To illustrate this I have the following example dataset:
belongID sourceID uniqID Time
1 1001 101 5
1 1002 102 5
1 1001 103 4
1 1001 104 3
1 1001 105 3
1 1005 106 2
1 1001 107 2
1 1001 108 2
2 1005 109 5
2 1006 110 5
2 1005 111 5
2 1006 112 5
2 1005 113 5
2 1006 114 4
2 1005 115 4
2 1006 116 3
2 1005 117 3
2 1006 118 3
2 1005 119 2
2 1006 120 2
2 1005 121 1
2 1007 122 1
3 1010 123 5
3 1480 124 2
The example in the end should look like this:
belongID sourceID uniqID Time
1 1001 101 5
1 1002 102 5
1 1001 103 4
1 1001 104 3
1 1001 105 3
1 1005 106 2
1 1001 107 2
2 1005 109 5
2 1006 110 5
2 1005 111 5
2 1006 112 5
2 1005 113 5
2 1006 114 4
2 1005 115 4
2 1006 116 3
2 1005 117 3
2 1006 118 3
2 1007 122 1
3 1010 123 5
3 1480 124 2
There are a lot more columns with data entries in the file, but the selection has to be purely based on time. As shown in the example it can also occur that the 5th and 6th entry of a sourceID with the same belongID have the same time. In this case only 1 has to be chosen, because max=5.

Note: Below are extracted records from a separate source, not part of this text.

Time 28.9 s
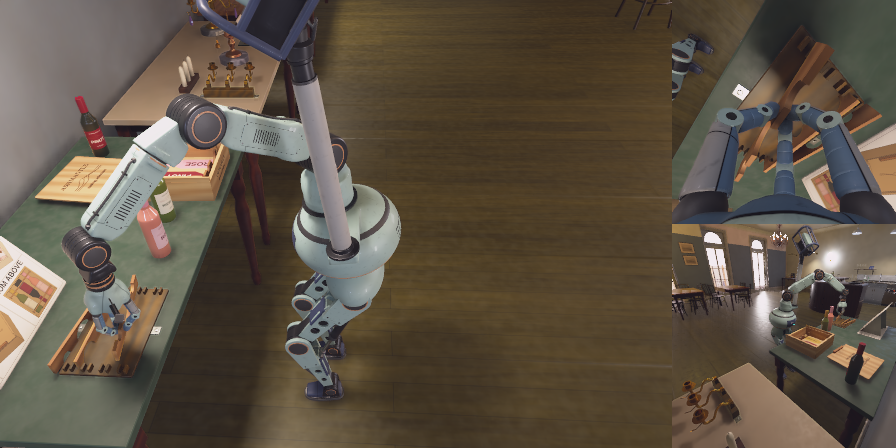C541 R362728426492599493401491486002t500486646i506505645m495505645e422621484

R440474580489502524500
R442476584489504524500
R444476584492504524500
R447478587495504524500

The dataset here is nicely ordered on belongID and time for illustrative purposes, but in the real dataset this is not the case. Any idea how to tackle this problem? I have not come across something similar yet..
if dat is your dataframe:
do.call(rbind,
by(dat, INDICES=list(dat$belongID, dat$sourceID),
FUN=function(x) head(x[order(x$Time, decreasing=TRUE), ], 5)))

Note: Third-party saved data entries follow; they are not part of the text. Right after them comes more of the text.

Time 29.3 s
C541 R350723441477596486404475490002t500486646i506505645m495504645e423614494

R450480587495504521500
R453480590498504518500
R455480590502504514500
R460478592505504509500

Say your data is in df. The ordered (by uniqID) output is obtained after this:
tab <- tapply(df$Time, list(df$belongID, df$sourceID), length)
bIDs <- rownames(tab)
sIDs <- colnames(tab)
for(i in bIDs)
{
if(all(is.na(tab[bIDs == i, ])))next
ids <- na.omit(sIDs[tab[i, sIDs] > 5])
for(j in ids)
{
cond <- df$belongID == i & df$sourceID == j
old <- df[cond,]
id5 <- order(old$Time, decreasing = TRUE)[1:5]
new <- old[id5,]
df <- df[!cond,]
df <- rbind(df, new)
}
}
df[order(df$uniqID), ]
A solution in two lines using the plyr package:
library(plyr)
x <- ddply(dat, .(belongID, sourceID), function(x)tail(x[order(x$Time), ], 5))

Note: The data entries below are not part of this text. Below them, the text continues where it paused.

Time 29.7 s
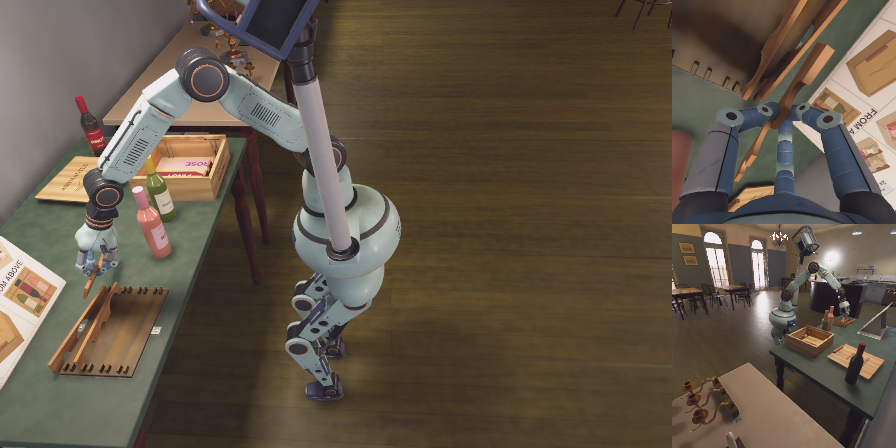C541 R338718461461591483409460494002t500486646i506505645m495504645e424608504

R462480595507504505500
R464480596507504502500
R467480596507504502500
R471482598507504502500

xx <- x[order(x$belongID, x$uniqID), ]
The results:
belongID sourceID uniqID Time
5 1 1001 101 5
6 1 1002 102 5
4 1 1001 103 4
2 1 1001 104 3
3 1 1001 105 3
7 1 1005 106 2
1 1 1001 108 2
10 2 1005 109 5
16 2 1006 110 5
11 2 1005 111 5
17 2 1006 112 5
12 2 1005 113 5
15 2 1006 114 4
9 2 1005 115 4
13 2 1006 116 3
8 2 1005 117 3
14 2 1006 118 3
18 2 1007 122 1
19 3 1010 123 5
20 3 1480 124 2
The dataset on which this method is going to be used has 170.000+ entries and almost 30 columns
Benchmarking each of the three provided solutions by danas.zuokas, mplourde and Andrie with the use of my dataset, provided the following outcomes:
danas.zuokas' solution:
User System Elapsed
2829.569 0 2827.86
mplourde's solution:
User System Elapsed
765.628 0.000 763.908
Aurdie's solution:
User System Elapsed
984.989 0.000 984.010
Therefore I will use mplourde's solution. Thank you all!
This should be faster, using data.table :
DT = as.data.table(dat)
DT[, .SD[tail(order(Time),5)], by=list(belongID, sourceID)]
Aside : suggest to count the number of times the same variable name is repeated in the various answers to this question. Do you ever have a lot of long or similar object names?